Shadow Dancer



A version of this review appeared in The Age, October 11, 2012.

Films about the Irish Troubles are nearly always ponderous: is it because directors feel obliged to avoid taking sides?  The curse returns with Shadow Dancer, directed by James Marsh, a storyteller of proven talent best-known for the documentary Man on Wire.
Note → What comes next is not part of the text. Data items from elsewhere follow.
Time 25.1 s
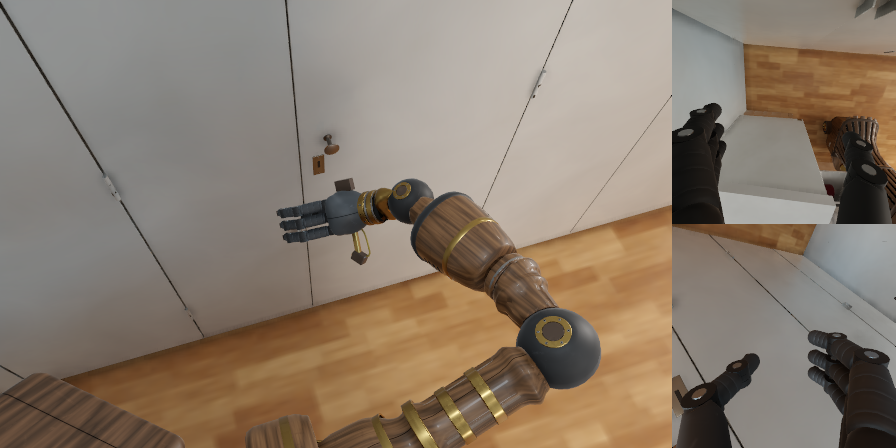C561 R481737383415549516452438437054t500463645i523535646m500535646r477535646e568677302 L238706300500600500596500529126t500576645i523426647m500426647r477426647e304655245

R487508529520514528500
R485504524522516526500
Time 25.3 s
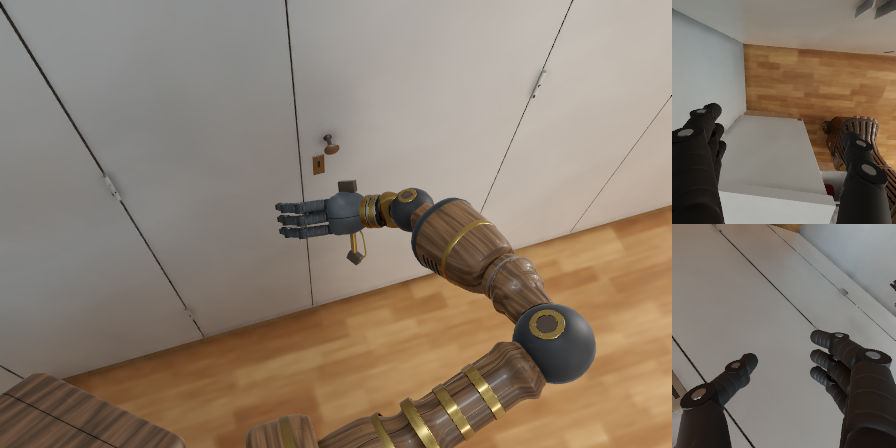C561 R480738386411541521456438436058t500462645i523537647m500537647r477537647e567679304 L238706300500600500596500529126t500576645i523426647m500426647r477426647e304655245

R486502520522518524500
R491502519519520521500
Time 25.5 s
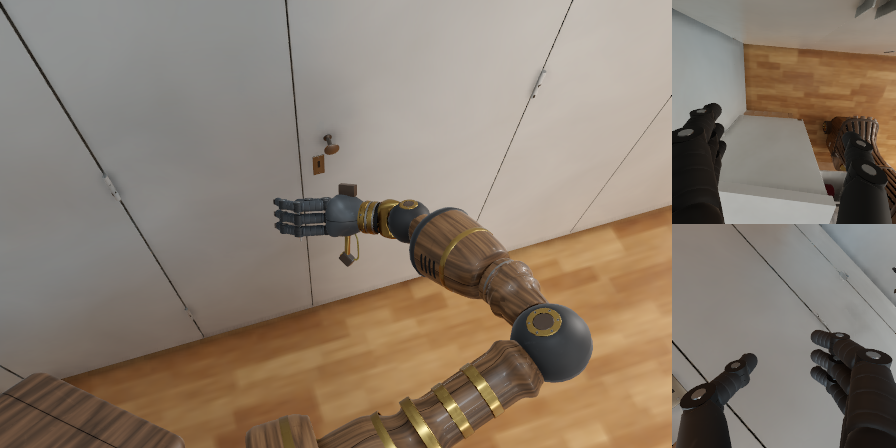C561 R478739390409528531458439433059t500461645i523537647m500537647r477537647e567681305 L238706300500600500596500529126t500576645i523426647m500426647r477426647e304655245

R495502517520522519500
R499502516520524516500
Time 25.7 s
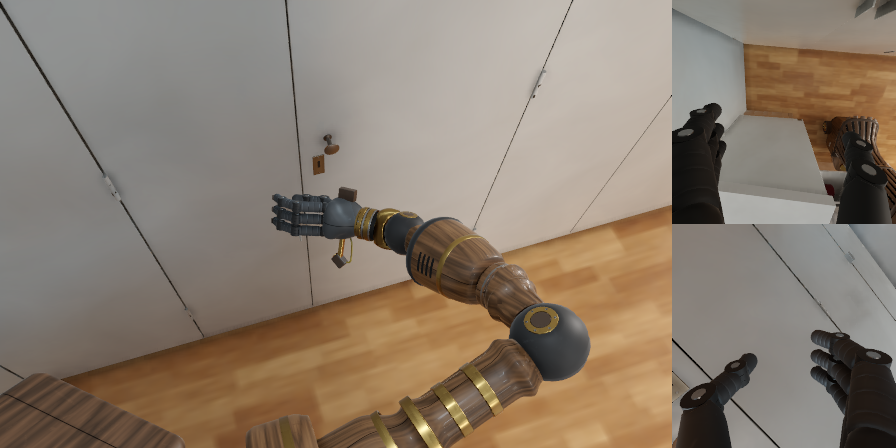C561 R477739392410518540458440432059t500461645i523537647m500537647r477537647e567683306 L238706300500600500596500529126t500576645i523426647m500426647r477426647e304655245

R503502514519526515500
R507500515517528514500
Adapted by screenwriter Tom Bradby from his own novel, the story centres on Belfast single mother Collette McVeigh (Andrea Riseborough), an IRA sympathiser who guiltily fumbles a planned bomb attack on the London Underground.  Fleeing the scene, she's picked up by MI5 and brought before an interrogator, Mac (Clive Owen), who uses a mix of coaxing and blackmail to turn her into an infomant.

Shadow Dancer has the benefit of two good actors and the film is at its best when they go one-on-one, in a kind of mutual seduction conducted, initially at least, on strictly impersonal terms. Riseborough gave a star performance as Mrs Simpson in Madonna's neglected W.E., but here she's back to conveying steel beneath fragility without overdoing the nervous tics, while Owen is typically strong and understated as a basically decent man struggling to repress his tender side.

And yet the film hardly seems like more than an exercise: the plot wraps up neatly but the emotional significance of a key revelation is barely explored.  Rather than drawing us into the drama, Marsh and his cinematographer Rob Hardy hold us at a distance with a fiddly, arty style, heavy on long shots that turn the characters into stick figures, colours that are either drained or over-accentuated (Collette's red coat plays a key role), and close-ups of windows spattered with rain.